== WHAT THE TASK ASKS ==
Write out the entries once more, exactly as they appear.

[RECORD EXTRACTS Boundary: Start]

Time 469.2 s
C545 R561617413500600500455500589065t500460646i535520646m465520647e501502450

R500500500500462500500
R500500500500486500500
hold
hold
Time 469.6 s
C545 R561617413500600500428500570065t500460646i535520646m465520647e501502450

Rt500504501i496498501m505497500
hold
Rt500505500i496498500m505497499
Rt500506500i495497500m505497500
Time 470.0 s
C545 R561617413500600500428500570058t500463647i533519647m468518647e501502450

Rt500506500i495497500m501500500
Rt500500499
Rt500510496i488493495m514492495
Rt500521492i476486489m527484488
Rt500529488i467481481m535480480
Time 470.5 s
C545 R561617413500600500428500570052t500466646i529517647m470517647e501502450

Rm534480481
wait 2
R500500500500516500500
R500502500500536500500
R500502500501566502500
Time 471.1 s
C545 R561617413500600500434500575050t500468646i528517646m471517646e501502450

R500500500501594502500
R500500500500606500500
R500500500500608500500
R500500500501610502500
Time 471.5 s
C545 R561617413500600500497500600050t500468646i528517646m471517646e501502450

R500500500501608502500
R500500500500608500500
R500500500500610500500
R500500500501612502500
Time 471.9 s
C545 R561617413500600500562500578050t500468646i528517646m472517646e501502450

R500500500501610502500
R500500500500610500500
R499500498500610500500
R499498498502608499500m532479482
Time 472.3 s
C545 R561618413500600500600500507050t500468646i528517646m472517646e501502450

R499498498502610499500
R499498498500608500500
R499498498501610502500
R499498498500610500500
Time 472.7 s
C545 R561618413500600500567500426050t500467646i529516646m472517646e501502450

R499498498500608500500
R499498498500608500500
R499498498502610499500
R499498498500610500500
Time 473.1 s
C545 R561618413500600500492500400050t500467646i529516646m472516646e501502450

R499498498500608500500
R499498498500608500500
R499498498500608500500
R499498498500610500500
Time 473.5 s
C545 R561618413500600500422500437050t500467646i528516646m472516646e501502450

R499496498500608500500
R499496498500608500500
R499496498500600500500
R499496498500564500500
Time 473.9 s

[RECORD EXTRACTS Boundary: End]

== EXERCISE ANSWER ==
Time 469.2 s
C545 R561617413500600500455500589065t500460646i535520646m465520647e501502450

R500500500500462500500
R500500500500486500500
hold
hold
Time 469.6 s
C545 R561617413500600500428500570065t500460646i535520646m465520647e501502450

Rt500504501i496498501m505497500
hold
Rt500505500i496498500m505497499
Rt500506500i495497500m505497500
Time 470.0 s
C545 R561617413500600500428500570058t500463647i533519647m468518647e501502450

Rt500506500i495497500m501500500
Rt500500499
Rt500510496i488493495m514492495
Rt500521492i476486489m527484488
Rt500529488i467481481m535480480
Time 470.5 s
C545 R561617413500600500428500570052t500466646i529517647m470517647e501502450

Rm534480481
wait 2
R500500500500516500500
R500502500500536500500
R500502500501566502500
Time 471.1 s
C545 R561617413500600500434500575050t500468646i528517646m471517646e501502450

R500500500501594502500
R500500500500606500500
R500500500500608500500
R500500500501610502500
Time 471.5 s
C545 R561617413500600500497500600050t500468646i528517646m471517646e501502450

R500500500501608502500
R500500500500608500500
R500500500500610500500
R500500500501612502500
Time 471.9 s
C545 R561617413500600500562500578050t500468646i528517646m472517646e501502450

R500500500501610502500
R500500500500610500500
R499500498500610500500
R499498498502608499500m532479482
Time 472.3 s
C545 R561618413500600500600500507050t500468646i528517646m472517646e501502450

R499498498502610499500
R499498498500608500500
R499498498501610502500
R499498498500610500500
Time 472.7 s
C545 R561618413500600500567500426050t500467646i529516646m472517646e501502450

R499498498500608500500
R499498498500608500500
R499498498502610499500
R499498498500610500500
Time 473.1 s
C545 R561618413500600500492500400050t500467646i529516646m472516646e501502450

R499498498500608500500
R499498498500608500500
R499498498500608500500
R499498498500610500500
Time 473.5 s
C545 R561618413500600500422500437050t500467646i528516646m472516646e501502450

R499496498500608500500
R499496498500608500500
R499496498500600500500
R499496498500564500500
Time 473.9 s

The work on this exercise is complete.